Fiers de prendre notre avenir en main, notre projet nourrit l’ambition d’imposer notre Chambre d’agriculture en tant qu’acteur majeur au service du développement agricole de nos territoires durant les 6 années de la mandature. Il traduit notre volonté politique d’œuvrer en faveur de l’installation de jeunes agriculteurs en s’appuyant avant tout sur une politique de revenu.

Notre métier, c’est produire :

Pour produire, il faut des politiques qui reconnaissent le rôle stratégique de l’agriculture et tiennent compte des spécificités territoriales.
La PAC doit retrouver de l’ambition et conserver son rôle de régulateur pour les marchés agricoles au bénéfice des producteurs.

Pour produire, il faut une juste compensation de nos handicaps de production avec une ICHN revalorisée ainsi que la rémunération de nos pratiques de production respectueuses de l’environnement et indispensables à l’activité touristique. 

Pour produire, il faut des jeunes qui s’installent grâce à une politique d’installation incitative et cohérente dotée d’un volet ambitieux d’accès au foncier. Il est impératif d’anticiper la transmission des exploitations en s’appuyant sur le plan d’action présenté lors des assises à la transmission.
Pour produire, il faut stopper le gaspillage des terres agricoles et imposer le respect des règles définies dans la Charte foncière des Alpes de Haute Provence.

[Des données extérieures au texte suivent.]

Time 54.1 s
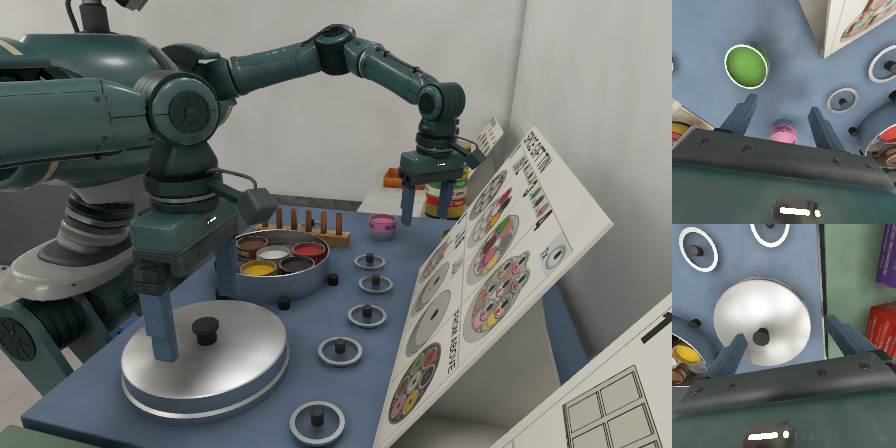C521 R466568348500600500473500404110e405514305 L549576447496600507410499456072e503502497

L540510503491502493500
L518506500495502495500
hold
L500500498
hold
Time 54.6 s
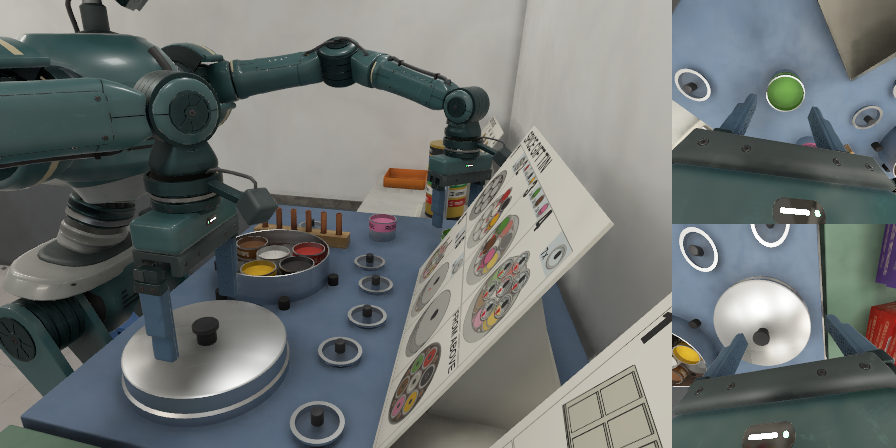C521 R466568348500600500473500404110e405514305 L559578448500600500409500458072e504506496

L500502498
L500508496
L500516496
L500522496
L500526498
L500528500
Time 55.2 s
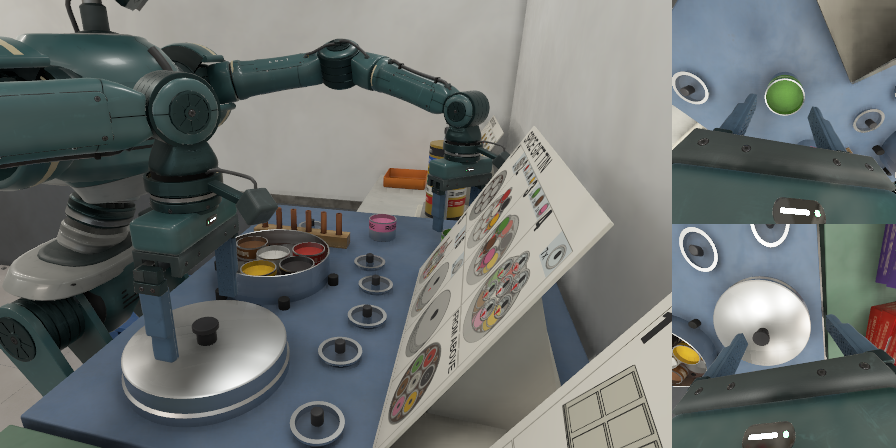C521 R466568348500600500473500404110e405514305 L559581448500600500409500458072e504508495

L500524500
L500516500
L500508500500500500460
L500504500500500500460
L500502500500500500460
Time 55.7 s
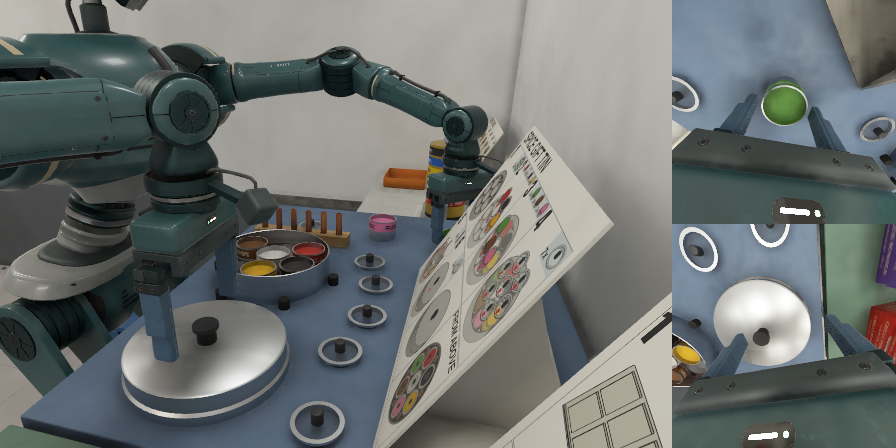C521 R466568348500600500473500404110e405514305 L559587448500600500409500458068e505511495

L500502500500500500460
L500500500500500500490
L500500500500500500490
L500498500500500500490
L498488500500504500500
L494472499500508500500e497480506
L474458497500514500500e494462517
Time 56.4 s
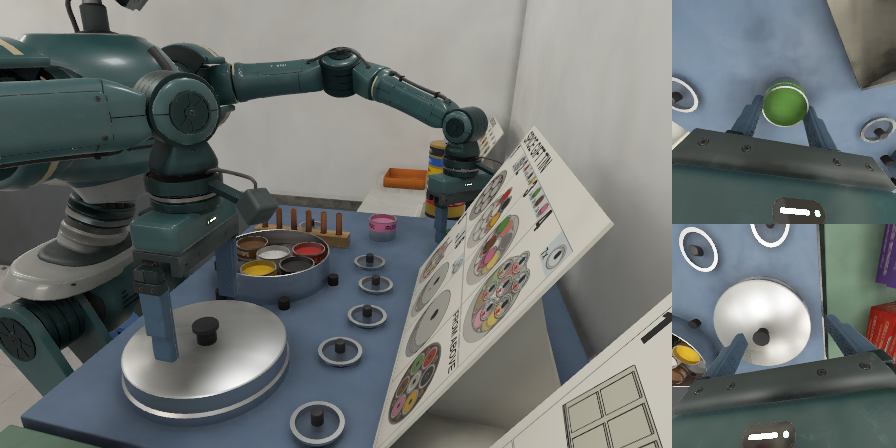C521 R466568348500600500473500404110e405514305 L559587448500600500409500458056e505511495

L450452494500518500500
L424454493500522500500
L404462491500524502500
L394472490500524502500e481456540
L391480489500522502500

Pour produire, il faut revenir au bon sens en matière environnementale. Lorsque les mesures qui nous sont imposées sont sources de complexité aberrante, nous avons la responsabilité de le dénoncer.
Il est urgent de remettre de l’intelligence et du pragmatisme dans les décisions politiques, lorsqu’il s’agit de la gestion de l’eau et de la préservation des territoires. Il est indispensable de mettre un terme à l’insupportable présence du loup dans nos alpages et l’exclure des zones de pâturage. 

Pour produire, il faut libérer les énergies et sortir du carcan administratif qui handicape toutes les initiatives.
Simplifier doit devenir un maître mot pour l’administration. L’empilement de mesures qui se chevauchent, les contrôles tatillons ne sont plus acceptables.

Notre travail, c’est pour un revenu :

Doublement pénalisés par des prix volatils sur des marchés extrêmement concurrentiels et par des coûts de production qui s’envolent avec ceux de l’alimentation animale et des intrants, nos revenus restent trop souvent insuffisants et plus que jamais instables.

Agir pour notre revenu, c’est redonner de la valeur à notre métier.

Il n’y aura pas de revenu : sans des prix stables et un juste partage de la valeur ajoutée, une baisse significative des charges sociales et environnementales qui obèrent notre compétitivité, des outils de gestion des risques pour sécuriser notre chiffre d’affaires et en cas d’aléas économiques, sanitaires ou climatiques, couvrir nos charges.

Notre ambition, c’est bien vivre dans nos territoires :

Nous ne sommes pas des citoyens de seconde zone dont les besoins en termes de santé, de services publics ou de nouvelles technologies seraient inférieurs aux autres français. Bien vivre dans nos territoires, c’est une indispensable égalité d’accès aux services en milieu rural de santé, d’éducation, de transport, d’utilisation des nouvelles technologies, de communication ainsi que de loisirs.
Bien vivre dans nos territoires ruraux, c’est aussi permettre à nos anciens de bénéficier d’une pension de retraite minimale au moins égale à 75% du SMIC.